Miguel Chillón
Head of the Laboratory of Gene Therapy in Neurodegenerative Diseases of the VHIR-UAB Mixed Unit
It is a very good preliminary study that focuses on the creation of a new gene transfer model based on the bacterial phage T4. Scientifically, the article addresses one of the main issues in the field of gene transfer, namely the amount of material that can be transferred, which in this case is very relevant. In any case, although the article talks about nanoparticles or artificial viral vectors (since for marketing reasons they get better press than the term viral vector), it is still a modified phage (bacterial virus).
The main advantage is the ability to carry up to 170 kilobases of genetic material, but also proteins, such as those needed for gene editing.
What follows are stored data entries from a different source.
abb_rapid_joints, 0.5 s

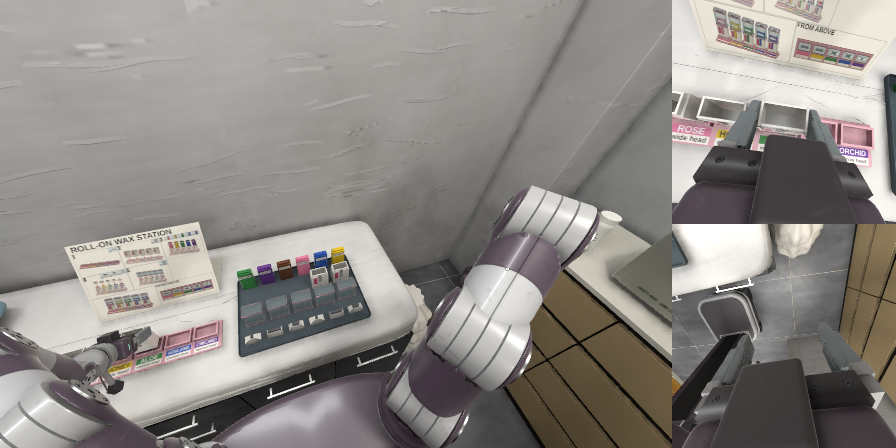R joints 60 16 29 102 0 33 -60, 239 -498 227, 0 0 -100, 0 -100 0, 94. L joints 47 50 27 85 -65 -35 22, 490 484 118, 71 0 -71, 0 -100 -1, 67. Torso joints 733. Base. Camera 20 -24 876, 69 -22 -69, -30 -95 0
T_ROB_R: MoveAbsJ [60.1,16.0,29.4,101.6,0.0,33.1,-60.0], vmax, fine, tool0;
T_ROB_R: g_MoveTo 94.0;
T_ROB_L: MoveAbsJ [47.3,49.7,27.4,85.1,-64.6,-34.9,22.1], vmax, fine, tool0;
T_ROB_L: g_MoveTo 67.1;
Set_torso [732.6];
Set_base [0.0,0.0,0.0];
As for the limitations, there are some very important ones. Two of them are mentioned in the same article at the end of the discussion: the immune response and the possibility of off-target events associated with gene editing systems. To this I would add the very limited ability to maintain stable expression of the therapeutic gene over time - unless new systems are introduced into the genome that carry these AVVs [artificial viral vectors] - and the specificity of efficiently transducing cell types, unless new versions are generated with new external 'bridging' proteins.
The most relevant and difficult to avoid of all limitations is the immune response it is likely to induce. I would say that this is precisely why the authors have not shown in vivo experiments in animal models, because with all that they have done that last experiment would be easy and would make it very relevant.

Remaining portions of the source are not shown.